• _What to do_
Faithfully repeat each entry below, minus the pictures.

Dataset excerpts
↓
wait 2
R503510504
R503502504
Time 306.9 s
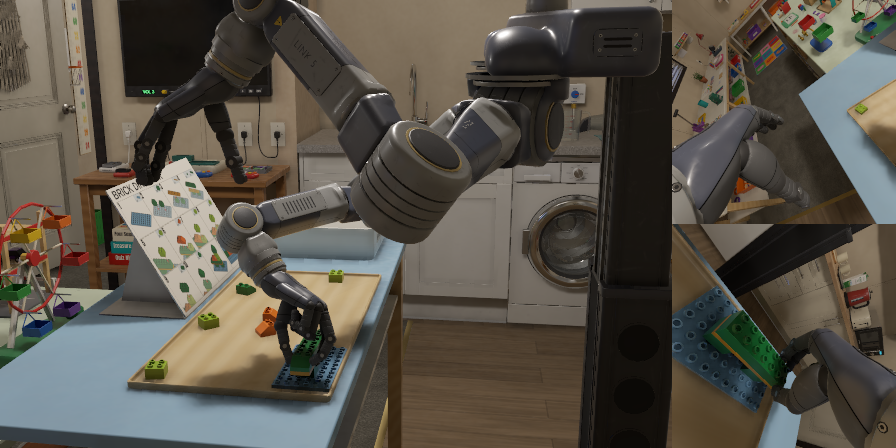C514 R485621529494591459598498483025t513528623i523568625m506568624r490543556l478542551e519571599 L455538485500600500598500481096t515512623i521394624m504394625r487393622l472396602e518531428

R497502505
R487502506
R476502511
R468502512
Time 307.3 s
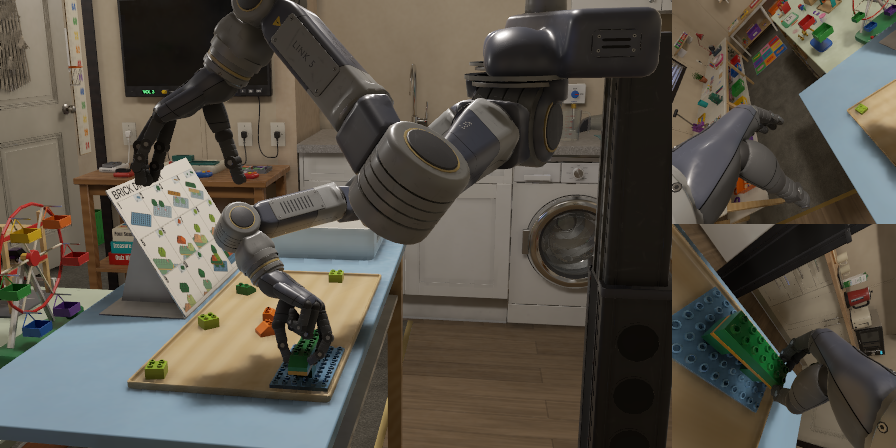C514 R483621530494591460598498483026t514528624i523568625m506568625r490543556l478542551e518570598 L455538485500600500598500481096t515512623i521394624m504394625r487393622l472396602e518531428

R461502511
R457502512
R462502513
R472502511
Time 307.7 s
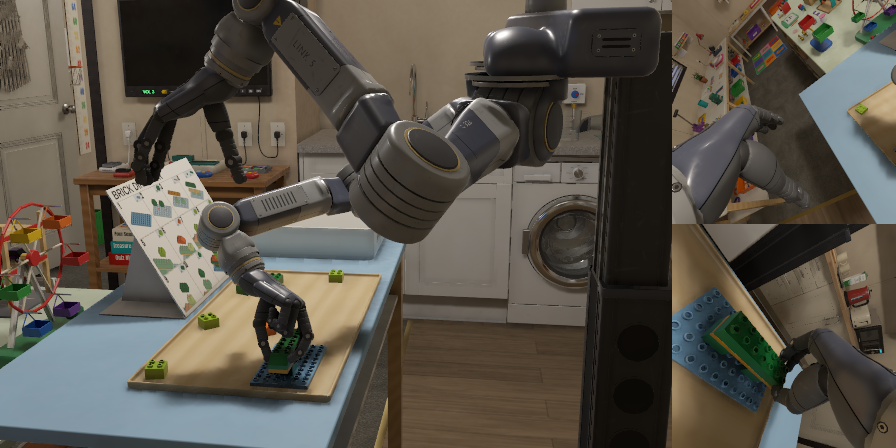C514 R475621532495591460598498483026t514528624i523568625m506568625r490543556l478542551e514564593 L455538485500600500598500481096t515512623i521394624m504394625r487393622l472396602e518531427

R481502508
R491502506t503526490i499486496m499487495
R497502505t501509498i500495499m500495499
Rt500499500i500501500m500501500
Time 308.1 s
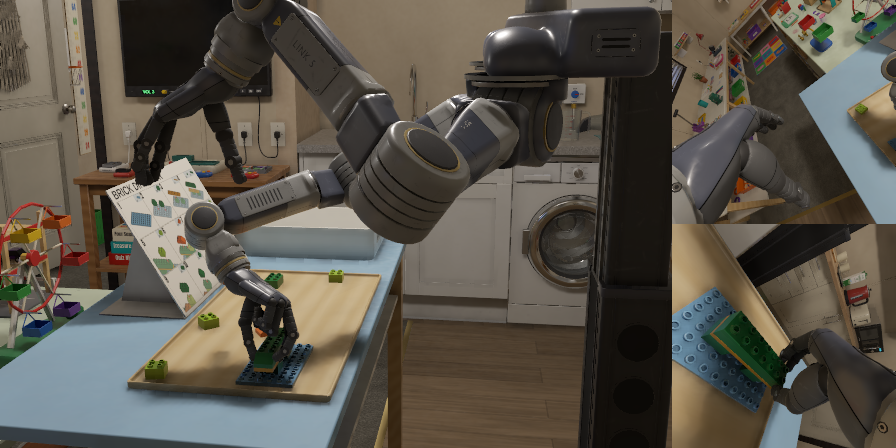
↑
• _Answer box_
wait 2
R503510504
R503502504
Time 306.9 s
C514 R485621529494591459598498483025t513528623i523568625m506568624r490543556l478542551e519571599 L455538485500600500598500481096t515512623i521394624m504394625r487393622l472396602e518531428

R497502505
R487502506
R476502511
R468502512
Time 307.3 s
C514 R483621530494591460598498483026t514528624i523568625m506568625r490543556l478542551e518570598 L455538485500600500598500481096t515512623i521394624m504394625r487393622l472396602e518531428

R461502511
R457502512
R462502513
R472502511
Time 307.7 s
C514 R475621532495591460598498483026t514528624i523568625m506568625r490543556l478542551e514564593 L455538485500600500598500481096t515512623i521394624m504394625r487393622l472396602e518531427

R481502508
R491502506t503526490i499486496m499487495
R497502505t501509498i500495499m500495499
Rt500499500i500501500m500501500
Time 308.1 s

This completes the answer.